Surely all Americans are thinking of Dr. King's 1,670-word speech today, and creating their own versions. As one of our country's estimated 11 million undocumented immigrants -- many of us Americans in all but paper -- here is mine.

"I have a dream"... of citizenship, in a country I call my home, to a nation I want to keep contributing to.

"I have a dream"... of having a driver's license, of getting a work permit, of not being constrained by a broken immigration system.

"I have a dream"...of not being separated from my family and hugging my Mama, whom I haven't seen in person in 20 years. I cannot leave the U.S; there's no guarantee I'd be allowed back, and she's been denied a visa to come here.

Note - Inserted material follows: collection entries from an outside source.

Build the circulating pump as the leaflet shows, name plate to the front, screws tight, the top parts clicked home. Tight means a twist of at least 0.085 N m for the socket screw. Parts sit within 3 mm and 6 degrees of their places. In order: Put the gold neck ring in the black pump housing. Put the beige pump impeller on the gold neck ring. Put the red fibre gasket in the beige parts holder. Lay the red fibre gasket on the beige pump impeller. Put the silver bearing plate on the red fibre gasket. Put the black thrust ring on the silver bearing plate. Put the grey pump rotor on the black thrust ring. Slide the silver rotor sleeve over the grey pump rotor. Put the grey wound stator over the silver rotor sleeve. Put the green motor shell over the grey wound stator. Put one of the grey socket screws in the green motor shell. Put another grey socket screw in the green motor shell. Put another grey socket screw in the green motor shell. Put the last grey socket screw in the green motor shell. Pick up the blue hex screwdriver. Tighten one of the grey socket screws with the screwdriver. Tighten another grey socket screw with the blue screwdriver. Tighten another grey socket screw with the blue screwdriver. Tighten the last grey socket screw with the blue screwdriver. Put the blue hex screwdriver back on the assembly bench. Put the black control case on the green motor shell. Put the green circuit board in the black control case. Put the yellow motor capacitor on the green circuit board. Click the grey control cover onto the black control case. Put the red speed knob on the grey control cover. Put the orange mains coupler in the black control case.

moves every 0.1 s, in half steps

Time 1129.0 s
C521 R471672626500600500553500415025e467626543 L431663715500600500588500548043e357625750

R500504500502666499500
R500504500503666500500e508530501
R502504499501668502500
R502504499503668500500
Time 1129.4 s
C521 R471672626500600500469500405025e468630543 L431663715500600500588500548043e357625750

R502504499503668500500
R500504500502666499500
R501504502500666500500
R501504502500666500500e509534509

"I have a dream"... of not being judged by the pieces of papers I lack, but by the content of my character and the talent and skills I offer.

"I have a dream"... of not living in fear, of not hiding in shame, of not being subjected by the law but being served by justice.

"I have a dream"... of being a free human being.

I am a student of the civil rights movement -- not only Dr. King's sacrifices and struggles, but also of Rosa Parks and Ella Baker, of John Lewis and Fred Shuttlesworth, of Bayard Rustin, and especially James Baldwin, the writer who most influences my work. Tired of lying about my undocumented status to friends and colleagues, and longing to connect with my mother in the Philippines (the broken immigration system have kept us apart), I publicly disclosed my undocumented status in June 2011. Since then, I founded the Define American campaign to help elevate how we talk about immigration through media and culture, and I've been filming a documentary called "Documented" to chronicle -- indeed, to document -- my undocumented journey. Filming has taken me more than once to Alabama, the epicenter of the civil rights movement. Nearly 50 years after the tragic events that marked segregated Alabama in 1963 -- among them, the bombing of the 16th Church Baptist Church where four black girls were killed -- Alabama passed HB 56 in 2011, then the toughest immigration law in the country. Until the law was partly invalidated, it was a state crime for undocumented immigrants like me to be in the state. Schools were required to ask their students for legal papers. Standing outside the Birmingham Civil Rights Institute, across the street from the 16th Street Baptist Church, I couldn't help but think of Dr. King during my first trip to Alabama. Inevitably, I connected the dots.

Immigrant rights are civil rights. The struggle continues. The dreams -- and DREAMers -- live on.